Lai Win Shun, Gordetsky Jennifer B, Thomas John V, Nix Jeffrey W, Rais-Bahrami Soroush
Department of Urology, University of Alabama at Birmingham, Birmingham, Alabama.
Department of Pathology, University of Alabama at Birmingham, Birmingham, Alabama.
Cancer. 2017 Jun 1;123(11):1941-1948. doi: 10.1002/cncr.30548. Epub 2017 Jan 31.
The objective of this study was to create a nomogram model integrating clinical and multiparametric magnetic resonance imaging (MP-MRI)-based variables to predict prostate cancer upgrading in a population of active surveillance (AS) patients.
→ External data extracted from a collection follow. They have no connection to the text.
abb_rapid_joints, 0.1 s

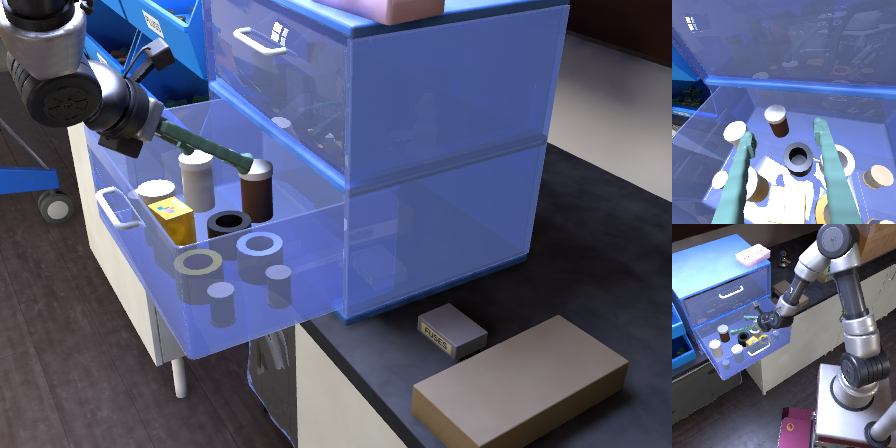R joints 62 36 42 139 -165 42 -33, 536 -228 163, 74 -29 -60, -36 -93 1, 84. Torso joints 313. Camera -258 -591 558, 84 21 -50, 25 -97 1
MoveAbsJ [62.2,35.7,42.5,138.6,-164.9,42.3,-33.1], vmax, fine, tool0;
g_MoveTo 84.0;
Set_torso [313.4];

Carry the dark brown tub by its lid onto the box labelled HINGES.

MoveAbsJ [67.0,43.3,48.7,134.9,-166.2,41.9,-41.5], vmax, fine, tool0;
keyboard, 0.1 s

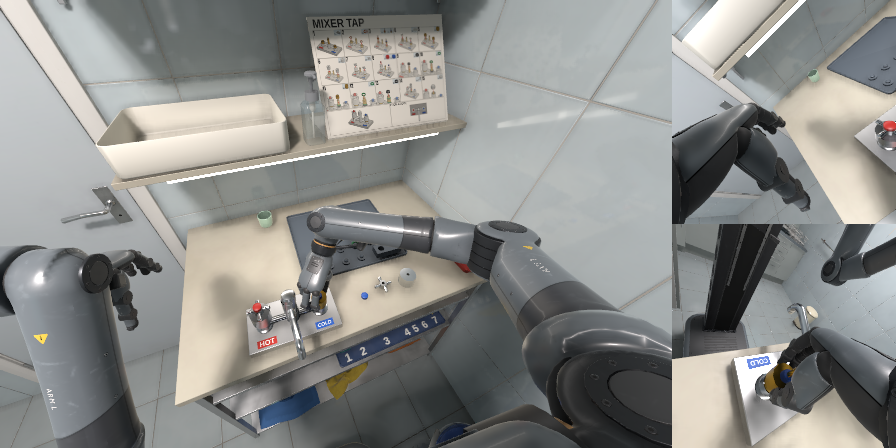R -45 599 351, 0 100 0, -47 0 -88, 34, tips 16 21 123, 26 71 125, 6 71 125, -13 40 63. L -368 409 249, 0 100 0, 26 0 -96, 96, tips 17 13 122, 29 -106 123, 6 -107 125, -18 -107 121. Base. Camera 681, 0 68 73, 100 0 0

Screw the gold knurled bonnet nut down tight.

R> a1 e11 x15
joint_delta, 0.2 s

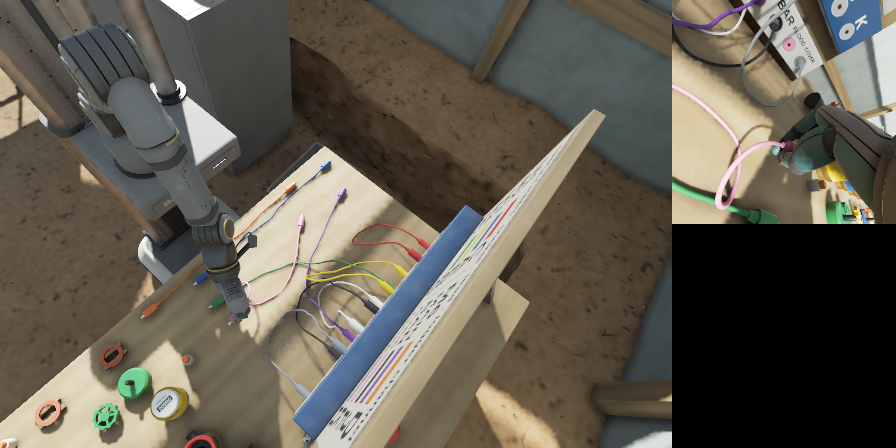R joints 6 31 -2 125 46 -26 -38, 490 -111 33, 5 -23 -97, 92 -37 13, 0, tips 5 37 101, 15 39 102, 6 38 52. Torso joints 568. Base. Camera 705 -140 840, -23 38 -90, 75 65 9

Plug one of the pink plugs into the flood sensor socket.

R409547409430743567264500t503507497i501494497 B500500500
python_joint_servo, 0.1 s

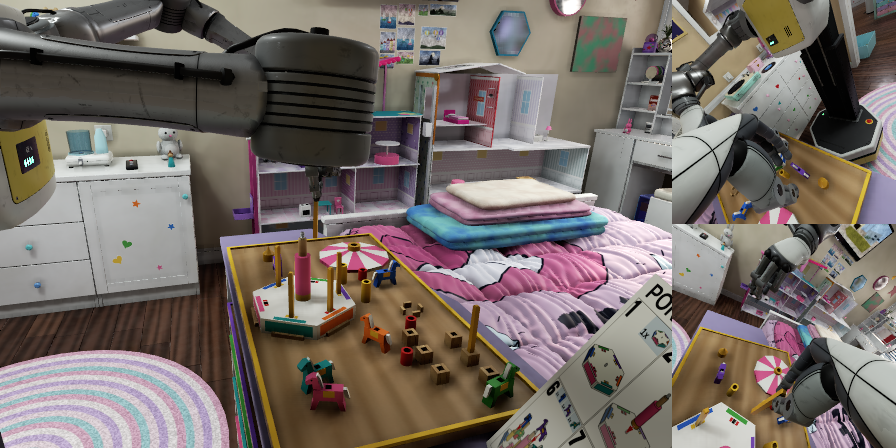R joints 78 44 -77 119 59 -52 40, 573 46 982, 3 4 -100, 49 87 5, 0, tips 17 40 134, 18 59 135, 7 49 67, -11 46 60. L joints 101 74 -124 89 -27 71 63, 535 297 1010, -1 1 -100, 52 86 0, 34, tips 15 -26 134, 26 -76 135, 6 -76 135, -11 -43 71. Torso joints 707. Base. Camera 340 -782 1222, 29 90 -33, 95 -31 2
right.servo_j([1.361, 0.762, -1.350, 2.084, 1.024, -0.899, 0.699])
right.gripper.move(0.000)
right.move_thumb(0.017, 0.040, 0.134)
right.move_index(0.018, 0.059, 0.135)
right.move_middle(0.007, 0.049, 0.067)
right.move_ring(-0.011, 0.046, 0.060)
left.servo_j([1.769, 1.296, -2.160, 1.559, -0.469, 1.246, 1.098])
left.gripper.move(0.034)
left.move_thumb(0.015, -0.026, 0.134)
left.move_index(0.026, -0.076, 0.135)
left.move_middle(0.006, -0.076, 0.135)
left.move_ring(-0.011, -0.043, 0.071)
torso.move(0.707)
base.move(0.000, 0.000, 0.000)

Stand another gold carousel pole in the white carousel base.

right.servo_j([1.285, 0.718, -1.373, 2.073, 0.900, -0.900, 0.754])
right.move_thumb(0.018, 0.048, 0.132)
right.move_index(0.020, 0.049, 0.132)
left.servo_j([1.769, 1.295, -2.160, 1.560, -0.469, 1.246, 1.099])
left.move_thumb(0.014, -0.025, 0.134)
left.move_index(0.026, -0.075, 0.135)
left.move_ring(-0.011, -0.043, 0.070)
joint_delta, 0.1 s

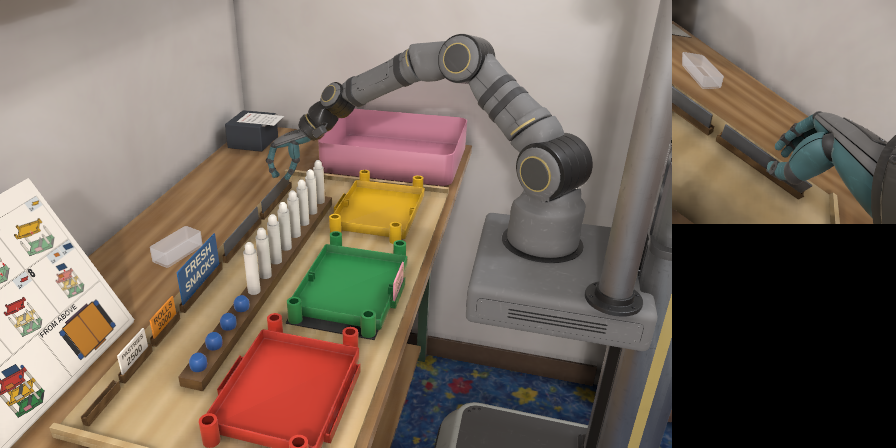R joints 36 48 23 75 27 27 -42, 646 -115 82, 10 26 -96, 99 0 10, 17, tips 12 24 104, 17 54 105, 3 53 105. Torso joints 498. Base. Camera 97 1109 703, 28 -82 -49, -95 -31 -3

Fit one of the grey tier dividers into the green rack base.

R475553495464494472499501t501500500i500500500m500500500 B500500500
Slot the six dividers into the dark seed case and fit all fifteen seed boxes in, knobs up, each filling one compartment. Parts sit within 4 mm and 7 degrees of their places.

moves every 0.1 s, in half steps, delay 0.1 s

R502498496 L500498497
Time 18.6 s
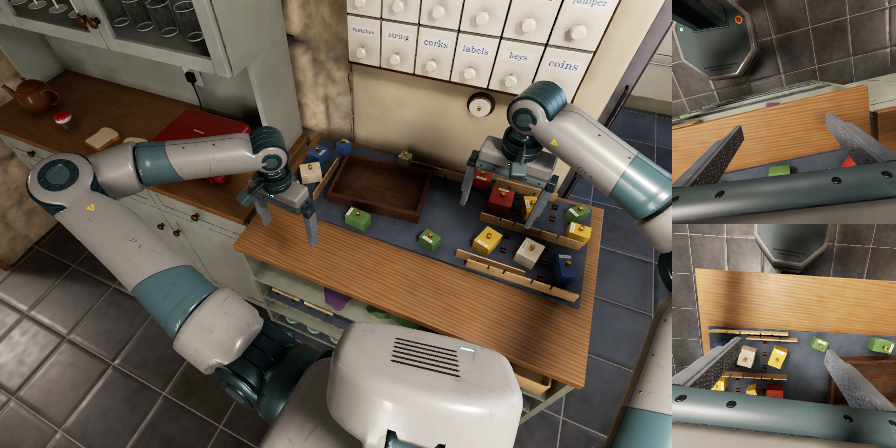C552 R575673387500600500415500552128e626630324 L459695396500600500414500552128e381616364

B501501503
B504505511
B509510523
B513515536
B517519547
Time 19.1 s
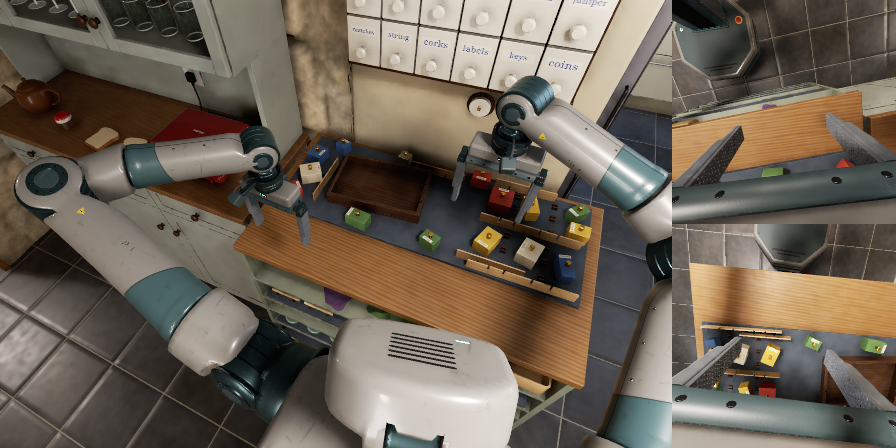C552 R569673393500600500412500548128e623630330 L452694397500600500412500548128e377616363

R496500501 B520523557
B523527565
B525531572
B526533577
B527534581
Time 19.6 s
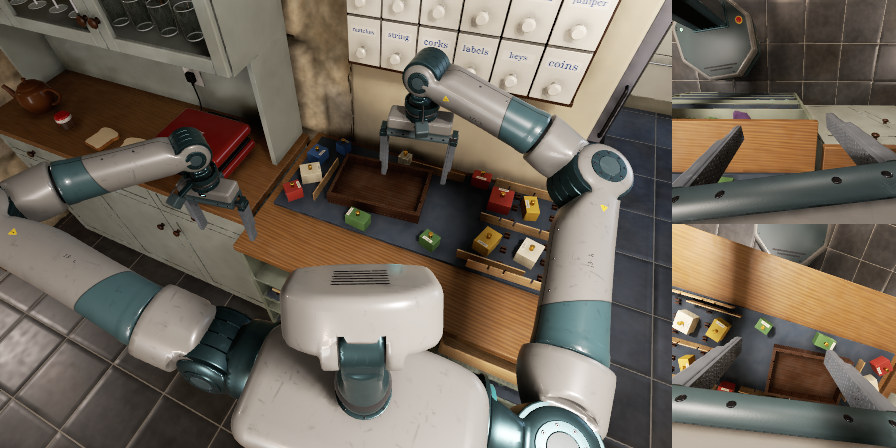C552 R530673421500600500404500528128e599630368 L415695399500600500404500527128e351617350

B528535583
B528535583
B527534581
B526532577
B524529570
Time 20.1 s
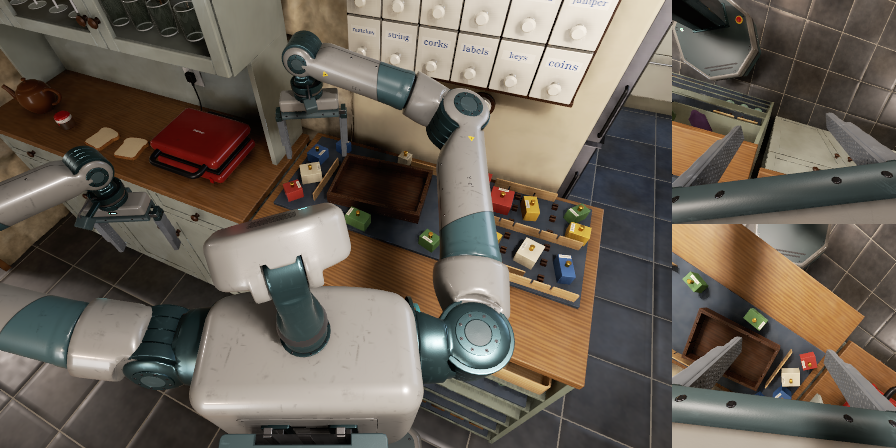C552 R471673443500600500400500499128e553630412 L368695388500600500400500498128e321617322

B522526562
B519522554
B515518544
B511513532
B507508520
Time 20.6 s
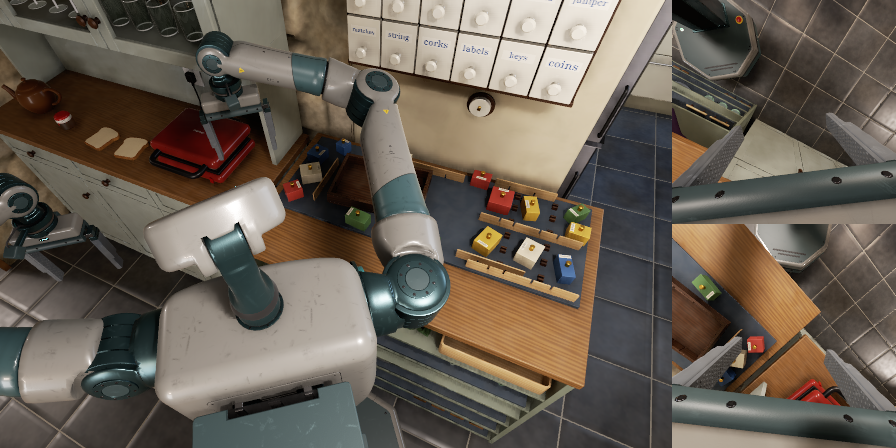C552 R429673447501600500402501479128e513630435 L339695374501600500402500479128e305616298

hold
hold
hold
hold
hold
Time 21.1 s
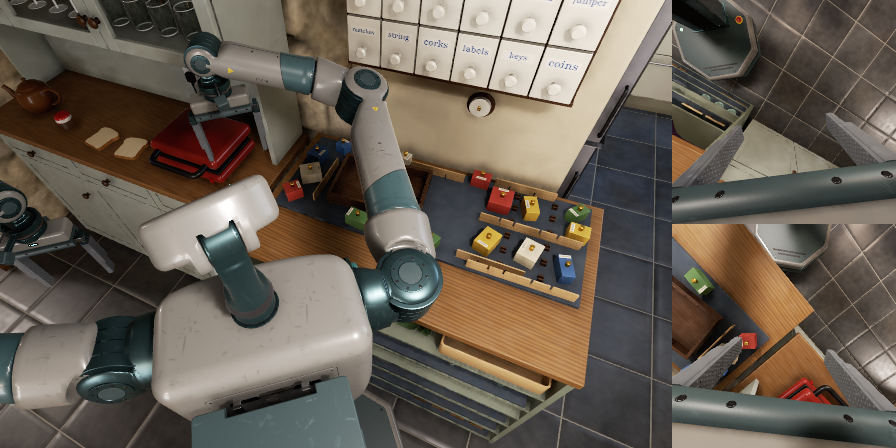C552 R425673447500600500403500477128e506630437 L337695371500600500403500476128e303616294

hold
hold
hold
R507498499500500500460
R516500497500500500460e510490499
Prostate cancer patients on AS who underwent MP-MRI with magnetic resonance imaging (MRI)/ultrasound (US) fusion-guided biopsy were identified. Clinical and imaging variables, including the prostate-specific antigen density (PSAD), number of lesions, total lesion volume, total lesion density, Prostate Imaging Reporting and Data System magnetic resonance imaging suspicion score (MRI-SS), and duration between prereferral systematic and MRI/US fusion-guided biopsy sessions, were assessed. Logistic regression modeling was used to assess upgrading on MRI/US fusion-guided biopsy. A predictive model for upgrading was calculated with the significant factors identified.
Seventy-six patients were analyzed with a mean age of 62.5 years and a median prostate-specific antigen (PSA) level of 5.1 ng/mL. The average duration between prereferral and MRI/US biopsies was 21 months. Twenty patients (26.32%) were upgraded. The PSAD, duration between prereferral and MRI/US biopsies, MRI-SS, and MRI total lesion density were significantly associated with upgrading. A logistic regression model using these factors to predict upgrading on confirmatory MRI/US fusion biopsy had an area under the curve (AUC) of 0.84, whereas the AUC was 0.69 with PSA alone. On the basis of this model, a nomogram was generated, and using a probability cutoff of 22% as an indication of upgrading, it produced sensitivity, specificity, positive predictive, and negative predictive values of 80%, 81.25%, 57.1%, and 92.86%, respectively.
The integration of MRI findings with clinical parameters can add value to a model predicting upgrading from a Gleason score of 3 + 3 = 6 in men on AS. This can potentially be used as a noninvasive approach to confirm AS patients with low-risk disease for whom biopsy may be deferred. Cancer 2017;123:1941-1948. © 2017 American Cancer Society.
本研究的目的是创建一个整合临床和基于多参数磁共振成像(MP-MRI)变量的列线图模型,以预测主动监测(AS)患者群体中前列腺癌的升级情况。
确定接受MP-MRI检查并经磁共振成像(MRI)/超声(US)融合引导活检的AS前列腺癌患者。评估临床和影像变量,包括前列腺特异性抗原密度(PSAD)、病灶数量、总病灶体积、总病灶密度、前列腺影像报告和数据系统磁共振成像可疑评分(MRI-SS)以及转诊前系统活检与MRI/US融合引导活检之间的时间间隔。使用逻辑回归模型评估MRI/US融合引导活检时的升级情况。根据确定的显著因素计算升级的预测模型。
分析了76例患者,平均年龄62.5岁,前列腺特异性抗原(PSA)水平中位数为5.1 ng/mL。转诊前与MRI/US活检之间的平均时间间隔为21个月。20例患者(26.32%)出现升级。PSAD、转诊前与MRI/US活检之间的时间间隔、MRI-SS以及MRI总病灶密度与升级显著相关。使用这些因素预测确诊MRI/US融合活检时升级的逻辑回归模型的曲线下面积(AUC)为0.84,而仅使用PSA时AUC为0.69。基于该模型生成了列线图,以22%的概率截断值作为升级的指标,其敏感性、特异性、阳性预测值和阴性预测值分别为80%、81.25%、57.1%和92.86%。
将MRI结果与临床参数相结合可为预测AS男性患者从Gleason评分3 + 3 = 6升级的模型增加价值。这有可能用作一种非侵入性方法,以确认可能推迟活检的低风险疾病AS患者。《癌症》2017年;123:1941 - 1948。© 2017美国癌症协会。